If it’s a disaster, make it a great disaster. That should be Chelsea’s watchword when watching the latest happenings at Stamford Bridge. Third coach in the same season, three games without goals, four games without a win and 600 million for a team that does not have a top-level striker or a goalkeeper who is unanimously loved. That’s the theme.
But looking back, the two Champions Leagues the Pensioners won came in the middle of the season after periods of crisis. The first, in 2012, with Roberto Di Matteo as coach and a route that gives any football fan a drag of irrationality. Round of 16 ties surpassed in extra time against Napoli at Stamford Bridge, the semi-final against Guardiola’s last Barcelona (who had had enough of finishing and won neither of their two games) and a final at the Allianz Arena against Bayern Munich that led to in a fateful penalty shootout in which the Blues became champions. Also, the year of the pandemic, Tuchel took Chelsea in January to make it the winner in Porto against Manchester City (after knocking out Real Madrid in the semi-finals, who had previously beaten Liverpool, like this season).
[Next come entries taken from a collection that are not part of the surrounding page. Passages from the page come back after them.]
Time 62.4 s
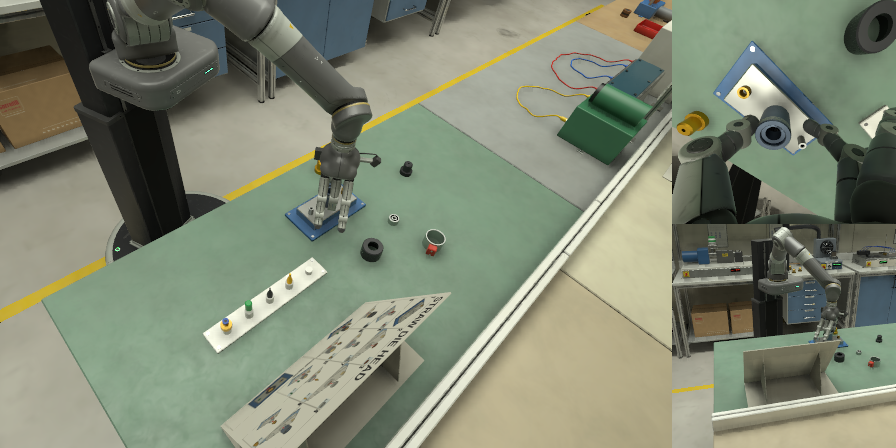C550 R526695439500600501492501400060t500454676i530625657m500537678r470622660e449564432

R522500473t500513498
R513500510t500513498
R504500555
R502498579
Lampard is back. A coach who failed. That he had a team that scored a lot of goals but also scored a lot. He comes to calm the waters. To weather the storm. And to revive his own career after also being shipwrecked at Everton. Chelsea’s mid-term plan does not include him. But when an ex calls you, sometimes you say yes to reminisce about the past. To accept once and for all that love is over. A last time.
The team is overflowing with talent and lacks finishing. With an endless array of attacking midfielders (Pulisic, Havertz, Mount, Joao Felix, Mudryk, Ziyech, Madueke and Chukwemeka) and two strikers that barely count (Aubameyang and Datro Fofana). What is the plan with the new coach? Difficult to know when he has just arrived and has a team of 30 players and thus infinite possible combinations.
Chelsea is a double-edged sword: they’re having a terrible season, but they have nothing to lose. Kanté and Mount have been found and ThIago Silva has doubts. From there the pools are endless. Havertz is usually number nine, but almost never scores. Joao Félix has not been well since he arrived and the team is a riot of rumors about a possible departure next summer. The club can’t keep up with so many novelties.
Defeat against Wolves last weekend and bleak prospects. 29 goals in 30 Premier League games and eliminated from the League Cup and FA Cup without palliatives against Manchester City. Now they play against the king of the league and a priori it doesn’t look good. This isn’t about coaches or transfers, it’s about knowing how to run a club. Chelsea is more like a computer game than one of the continent’s biggest clubs. But when the referee blows his whistle and the ball rolls, it becomes eleven against eleven and that’s the least. Carefully.